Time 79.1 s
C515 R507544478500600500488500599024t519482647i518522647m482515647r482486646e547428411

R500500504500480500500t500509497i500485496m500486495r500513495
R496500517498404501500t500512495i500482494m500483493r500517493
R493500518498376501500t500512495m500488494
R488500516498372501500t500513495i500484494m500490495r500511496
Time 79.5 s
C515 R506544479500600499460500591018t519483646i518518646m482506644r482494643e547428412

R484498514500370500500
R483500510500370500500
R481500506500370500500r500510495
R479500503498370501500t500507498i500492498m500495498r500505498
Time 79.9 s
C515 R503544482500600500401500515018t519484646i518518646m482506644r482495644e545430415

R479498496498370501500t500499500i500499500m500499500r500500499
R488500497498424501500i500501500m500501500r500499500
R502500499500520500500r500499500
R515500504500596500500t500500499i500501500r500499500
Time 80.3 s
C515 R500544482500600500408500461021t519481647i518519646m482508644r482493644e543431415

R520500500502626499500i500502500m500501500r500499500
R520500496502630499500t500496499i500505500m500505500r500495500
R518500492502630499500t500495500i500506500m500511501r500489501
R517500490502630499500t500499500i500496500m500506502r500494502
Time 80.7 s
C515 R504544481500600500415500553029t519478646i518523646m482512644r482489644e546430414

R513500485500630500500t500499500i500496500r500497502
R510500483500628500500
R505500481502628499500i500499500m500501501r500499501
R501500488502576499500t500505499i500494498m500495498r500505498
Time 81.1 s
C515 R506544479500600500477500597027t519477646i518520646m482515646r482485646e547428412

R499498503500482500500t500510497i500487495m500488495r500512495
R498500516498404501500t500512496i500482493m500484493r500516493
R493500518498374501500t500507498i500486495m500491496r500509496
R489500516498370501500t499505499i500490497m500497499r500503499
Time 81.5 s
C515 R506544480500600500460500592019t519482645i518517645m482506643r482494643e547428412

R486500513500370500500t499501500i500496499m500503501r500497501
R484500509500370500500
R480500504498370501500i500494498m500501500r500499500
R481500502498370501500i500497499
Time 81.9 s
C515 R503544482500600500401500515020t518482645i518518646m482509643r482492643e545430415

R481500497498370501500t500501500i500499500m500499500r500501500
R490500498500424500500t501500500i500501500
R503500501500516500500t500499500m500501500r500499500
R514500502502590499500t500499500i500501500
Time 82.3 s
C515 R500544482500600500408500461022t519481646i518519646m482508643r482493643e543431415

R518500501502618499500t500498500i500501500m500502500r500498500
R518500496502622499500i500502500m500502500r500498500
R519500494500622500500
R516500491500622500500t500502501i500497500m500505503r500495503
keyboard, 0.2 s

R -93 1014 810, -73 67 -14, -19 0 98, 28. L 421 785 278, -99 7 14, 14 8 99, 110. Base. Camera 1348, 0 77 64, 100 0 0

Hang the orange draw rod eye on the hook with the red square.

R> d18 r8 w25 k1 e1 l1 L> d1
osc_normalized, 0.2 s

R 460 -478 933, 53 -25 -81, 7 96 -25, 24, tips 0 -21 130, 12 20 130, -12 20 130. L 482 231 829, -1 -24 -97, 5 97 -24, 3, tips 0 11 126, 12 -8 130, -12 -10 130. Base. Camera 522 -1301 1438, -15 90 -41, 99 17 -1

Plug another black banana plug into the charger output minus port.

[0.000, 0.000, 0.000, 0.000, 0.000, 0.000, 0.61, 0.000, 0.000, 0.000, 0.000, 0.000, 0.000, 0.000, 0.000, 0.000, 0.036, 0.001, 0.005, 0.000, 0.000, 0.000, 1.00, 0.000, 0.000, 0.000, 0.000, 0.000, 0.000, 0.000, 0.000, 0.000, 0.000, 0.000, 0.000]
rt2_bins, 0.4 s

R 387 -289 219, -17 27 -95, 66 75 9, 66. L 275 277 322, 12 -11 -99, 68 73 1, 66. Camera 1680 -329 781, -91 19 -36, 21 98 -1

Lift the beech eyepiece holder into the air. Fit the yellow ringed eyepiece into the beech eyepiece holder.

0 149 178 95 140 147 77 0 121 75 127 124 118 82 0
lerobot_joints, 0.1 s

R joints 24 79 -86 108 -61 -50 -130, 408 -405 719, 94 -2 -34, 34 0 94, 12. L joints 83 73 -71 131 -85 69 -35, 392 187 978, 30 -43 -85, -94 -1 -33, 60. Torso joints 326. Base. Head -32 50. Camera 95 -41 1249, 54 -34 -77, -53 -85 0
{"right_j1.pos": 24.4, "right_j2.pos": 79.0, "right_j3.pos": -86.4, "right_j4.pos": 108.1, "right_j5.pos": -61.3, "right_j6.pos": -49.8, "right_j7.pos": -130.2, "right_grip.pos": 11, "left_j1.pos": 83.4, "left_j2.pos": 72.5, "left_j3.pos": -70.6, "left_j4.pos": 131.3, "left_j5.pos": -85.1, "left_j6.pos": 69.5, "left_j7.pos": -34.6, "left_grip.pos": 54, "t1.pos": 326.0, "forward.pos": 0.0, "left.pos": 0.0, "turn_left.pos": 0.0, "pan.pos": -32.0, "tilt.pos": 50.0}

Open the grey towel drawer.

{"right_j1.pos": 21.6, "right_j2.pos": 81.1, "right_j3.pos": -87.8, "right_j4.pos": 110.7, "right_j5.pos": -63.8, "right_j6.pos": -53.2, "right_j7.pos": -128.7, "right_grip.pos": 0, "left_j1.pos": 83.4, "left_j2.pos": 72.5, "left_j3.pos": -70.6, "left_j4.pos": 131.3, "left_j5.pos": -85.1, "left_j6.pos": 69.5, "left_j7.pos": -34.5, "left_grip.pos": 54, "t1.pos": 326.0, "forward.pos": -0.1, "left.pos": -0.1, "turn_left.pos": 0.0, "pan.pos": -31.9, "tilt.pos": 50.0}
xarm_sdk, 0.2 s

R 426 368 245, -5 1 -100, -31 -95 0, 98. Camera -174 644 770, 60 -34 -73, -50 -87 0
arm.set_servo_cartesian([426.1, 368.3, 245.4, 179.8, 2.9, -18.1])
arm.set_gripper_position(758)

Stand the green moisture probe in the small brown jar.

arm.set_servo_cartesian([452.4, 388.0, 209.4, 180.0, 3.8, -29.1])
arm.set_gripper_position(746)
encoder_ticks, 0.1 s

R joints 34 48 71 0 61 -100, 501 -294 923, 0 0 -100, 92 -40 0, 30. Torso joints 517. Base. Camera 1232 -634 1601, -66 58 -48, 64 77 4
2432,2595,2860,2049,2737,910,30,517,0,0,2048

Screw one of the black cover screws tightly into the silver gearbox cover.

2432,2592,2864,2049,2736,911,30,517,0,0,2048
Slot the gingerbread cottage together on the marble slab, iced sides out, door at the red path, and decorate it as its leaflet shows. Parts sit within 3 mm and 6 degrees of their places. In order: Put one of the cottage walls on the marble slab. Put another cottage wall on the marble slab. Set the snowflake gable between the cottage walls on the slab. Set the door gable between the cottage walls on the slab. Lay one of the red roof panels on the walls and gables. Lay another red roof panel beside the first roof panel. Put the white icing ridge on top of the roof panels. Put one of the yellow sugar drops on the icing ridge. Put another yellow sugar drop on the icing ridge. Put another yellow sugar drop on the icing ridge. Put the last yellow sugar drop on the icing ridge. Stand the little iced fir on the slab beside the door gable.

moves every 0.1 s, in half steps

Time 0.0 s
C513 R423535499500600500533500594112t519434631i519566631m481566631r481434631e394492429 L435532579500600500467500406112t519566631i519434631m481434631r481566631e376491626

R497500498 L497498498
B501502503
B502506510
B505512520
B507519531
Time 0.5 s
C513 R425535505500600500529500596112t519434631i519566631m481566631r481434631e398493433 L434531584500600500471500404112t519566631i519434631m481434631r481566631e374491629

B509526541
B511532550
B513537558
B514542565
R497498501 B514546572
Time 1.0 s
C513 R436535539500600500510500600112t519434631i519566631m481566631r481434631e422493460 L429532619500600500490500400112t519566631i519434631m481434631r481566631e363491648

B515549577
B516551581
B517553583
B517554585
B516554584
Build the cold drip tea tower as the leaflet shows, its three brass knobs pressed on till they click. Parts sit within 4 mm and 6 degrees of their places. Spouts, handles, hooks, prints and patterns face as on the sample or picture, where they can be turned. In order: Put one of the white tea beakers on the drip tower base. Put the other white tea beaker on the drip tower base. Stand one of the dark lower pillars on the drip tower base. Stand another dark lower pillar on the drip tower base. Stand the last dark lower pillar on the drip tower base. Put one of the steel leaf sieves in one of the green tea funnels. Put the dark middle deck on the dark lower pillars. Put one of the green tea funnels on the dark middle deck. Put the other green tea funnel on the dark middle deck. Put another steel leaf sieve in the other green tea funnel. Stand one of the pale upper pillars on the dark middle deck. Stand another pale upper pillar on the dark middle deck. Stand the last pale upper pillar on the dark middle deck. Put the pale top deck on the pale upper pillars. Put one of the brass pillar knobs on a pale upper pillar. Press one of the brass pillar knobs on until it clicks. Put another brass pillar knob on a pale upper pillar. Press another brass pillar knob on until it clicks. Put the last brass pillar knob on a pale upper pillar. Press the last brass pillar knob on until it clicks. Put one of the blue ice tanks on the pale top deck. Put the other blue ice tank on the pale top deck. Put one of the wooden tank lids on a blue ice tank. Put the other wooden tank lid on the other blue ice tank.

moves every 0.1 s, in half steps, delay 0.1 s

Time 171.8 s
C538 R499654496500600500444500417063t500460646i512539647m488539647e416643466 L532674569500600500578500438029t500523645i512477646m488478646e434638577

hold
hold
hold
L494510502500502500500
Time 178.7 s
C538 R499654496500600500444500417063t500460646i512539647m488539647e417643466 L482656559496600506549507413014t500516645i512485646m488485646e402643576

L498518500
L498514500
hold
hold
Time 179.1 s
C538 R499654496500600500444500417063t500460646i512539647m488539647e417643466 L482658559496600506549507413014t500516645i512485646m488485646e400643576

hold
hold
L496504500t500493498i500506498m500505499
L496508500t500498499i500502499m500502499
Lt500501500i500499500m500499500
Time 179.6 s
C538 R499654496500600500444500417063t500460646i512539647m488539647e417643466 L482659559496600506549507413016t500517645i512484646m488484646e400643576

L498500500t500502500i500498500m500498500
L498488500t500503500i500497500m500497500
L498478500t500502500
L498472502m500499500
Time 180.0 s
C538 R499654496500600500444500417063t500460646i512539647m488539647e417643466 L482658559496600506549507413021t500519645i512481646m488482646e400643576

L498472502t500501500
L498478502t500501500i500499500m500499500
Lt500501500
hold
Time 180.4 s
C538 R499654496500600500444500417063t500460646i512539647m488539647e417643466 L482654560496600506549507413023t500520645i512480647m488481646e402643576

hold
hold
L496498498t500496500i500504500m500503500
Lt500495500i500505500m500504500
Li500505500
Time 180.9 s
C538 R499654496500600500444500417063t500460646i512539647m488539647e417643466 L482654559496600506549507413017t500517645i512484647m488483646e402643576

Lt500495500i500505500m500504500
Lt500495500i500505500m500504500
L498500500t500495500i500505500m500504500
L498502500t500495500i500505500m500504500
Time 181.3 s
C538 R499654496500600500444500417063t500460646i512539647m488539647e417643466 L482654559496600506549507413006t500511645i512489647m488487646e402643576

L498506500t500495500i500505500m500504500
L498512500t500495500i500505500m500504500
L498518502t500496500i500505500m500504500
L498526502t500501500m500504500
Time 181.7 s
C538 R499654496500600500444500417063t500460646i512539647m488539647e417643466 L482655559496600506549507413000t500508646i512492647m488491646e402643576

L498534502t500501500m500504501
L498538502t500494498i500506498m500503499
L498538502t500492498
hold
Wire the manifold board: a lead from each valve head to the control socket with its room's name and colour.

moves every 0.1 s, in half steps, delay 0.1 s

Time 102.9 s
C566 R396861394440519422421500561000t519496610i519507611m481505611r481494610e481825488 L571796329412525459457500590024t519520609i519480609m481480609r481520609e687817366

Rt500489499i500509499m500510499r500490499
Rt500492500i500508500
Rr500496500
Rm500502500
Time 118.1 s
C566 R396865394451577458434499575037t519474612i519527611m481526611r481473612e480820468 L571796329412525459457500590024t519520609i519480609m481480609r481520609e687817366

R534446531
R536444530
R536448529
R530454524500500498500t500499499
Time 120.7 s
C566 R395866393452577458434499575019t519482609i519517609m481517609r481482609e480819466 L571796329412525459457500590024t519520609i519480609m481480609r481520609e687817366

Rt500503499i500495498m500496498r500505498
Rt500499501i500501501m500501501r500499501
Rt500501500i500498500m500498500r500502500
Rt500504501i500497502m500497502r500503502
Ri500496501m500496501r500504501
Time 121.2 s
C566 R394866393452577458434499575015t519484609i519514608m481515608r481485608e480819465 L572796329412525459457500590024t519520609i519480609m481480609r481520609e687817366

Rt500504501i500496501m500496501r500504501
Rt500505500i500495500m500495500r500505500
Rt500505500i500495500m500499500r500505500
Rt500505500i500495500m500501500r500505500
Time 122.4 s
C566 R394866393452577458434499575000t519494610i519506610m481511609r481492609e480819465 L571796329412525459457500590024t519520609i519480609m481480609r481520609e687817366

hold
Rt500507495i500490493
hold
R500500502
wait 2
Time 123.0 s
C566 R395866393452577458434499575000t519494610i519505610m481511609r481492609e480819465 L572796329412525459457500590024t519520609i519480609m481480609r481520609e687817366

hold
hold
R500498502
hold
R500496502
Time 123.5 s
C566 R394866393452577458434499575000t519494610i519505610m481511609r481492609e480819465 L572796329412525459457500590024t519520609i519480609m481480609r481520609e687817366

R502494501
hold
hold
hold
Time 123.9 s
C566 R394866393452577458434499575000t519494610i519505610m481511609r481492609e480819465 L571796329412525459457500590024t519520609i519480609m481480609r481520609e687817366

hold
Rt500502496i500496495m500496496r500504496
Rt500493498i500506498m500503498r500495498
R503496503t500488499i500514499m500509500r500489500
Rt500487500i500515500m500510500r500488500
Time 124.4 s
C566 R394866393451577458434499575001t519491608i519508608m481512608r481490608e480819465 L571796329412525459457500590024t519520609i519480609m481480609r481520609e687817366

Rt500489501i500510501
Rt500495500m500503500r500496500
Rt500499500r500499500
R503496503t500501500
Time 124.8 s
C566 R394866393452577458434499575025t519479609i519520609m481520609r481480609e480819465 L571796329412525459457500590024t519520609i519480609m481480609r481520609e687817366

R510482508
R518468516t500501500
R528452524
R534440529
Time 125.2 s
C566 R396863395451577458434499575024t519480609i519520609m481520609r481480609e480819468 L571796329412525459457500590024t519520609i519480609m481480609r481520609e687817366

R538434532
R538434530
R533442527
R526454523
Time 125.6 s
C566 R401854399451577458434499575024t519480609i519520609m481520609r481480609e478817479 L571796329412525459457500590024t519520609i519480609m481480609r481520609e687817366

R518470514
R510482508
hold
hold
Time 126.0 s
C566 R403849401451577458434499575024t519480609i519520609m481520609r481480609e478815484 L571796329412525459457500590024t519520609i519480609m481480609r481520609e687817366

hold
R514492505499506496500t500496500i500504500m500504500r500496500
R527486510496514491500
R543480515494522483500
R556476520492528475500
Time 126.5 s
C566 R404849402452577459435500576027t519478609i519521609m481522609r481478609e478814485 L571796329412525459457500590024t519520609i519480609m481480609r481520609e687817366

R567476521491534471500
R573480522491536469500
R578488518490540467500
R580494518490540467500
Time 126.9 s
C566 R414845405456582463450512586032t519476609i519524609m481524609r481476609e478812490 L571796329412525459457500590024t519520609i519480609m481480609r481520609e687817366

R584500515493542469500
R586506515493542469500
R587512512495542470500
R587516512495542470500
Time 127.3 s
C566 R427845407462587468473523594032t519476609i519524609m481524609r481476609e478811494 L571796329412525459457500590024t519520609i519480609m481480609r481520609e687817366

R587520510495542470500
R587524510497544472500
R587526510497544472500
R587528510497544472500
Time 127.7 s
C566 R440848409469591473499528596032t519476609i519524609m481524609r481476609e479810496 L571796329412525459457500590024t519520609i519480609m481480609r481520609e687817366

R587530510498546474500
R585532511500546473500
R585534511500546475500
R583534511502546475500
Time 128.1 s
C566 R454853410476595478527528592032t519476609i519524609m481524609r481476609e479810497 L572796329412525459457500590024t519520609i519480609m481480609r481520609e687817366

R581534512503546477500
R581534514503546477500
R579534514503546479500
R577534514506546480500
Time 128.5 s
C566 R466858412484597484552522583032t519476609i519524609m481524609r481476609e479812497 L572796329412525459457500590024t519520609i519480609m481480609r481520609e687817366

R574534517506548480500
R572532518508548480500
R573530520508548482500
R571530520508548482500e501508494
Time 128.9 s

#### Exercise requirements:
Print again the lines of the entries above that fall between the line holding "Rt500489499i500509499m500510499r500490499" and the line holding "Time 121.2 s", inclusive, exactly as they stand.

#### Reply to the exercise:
Rt500489499i500509499m500510499r500490499
Rt500492500i500508500
Rr500496500
Rm500502500
Time 118.1 s
C566 R396865394451577458434499575037t519474612i519527611m481526611r481473612e480820468 L571796329412525459457500590024t519520609i519480609m481480609r481520609e687817366

R534446531
R536444530
R536448529
R530454524500500498500t500499499
Time 120.7 s
C566 R395866393452577458434499575019t519482609i519517609m481517609r481482609e480819466 L571796329412525459457500590024t519520609i519480609m481480609r481520609e687817366

Rt500503499i500495498m500496498r500505498
Rt500499501i500501501m500501501r500499501
Rt500501500i500498500m500498500r500502500
Rt500504501i500497502m500497502r500503502
Ri500496501m500496501r500504501
Time 121.2 s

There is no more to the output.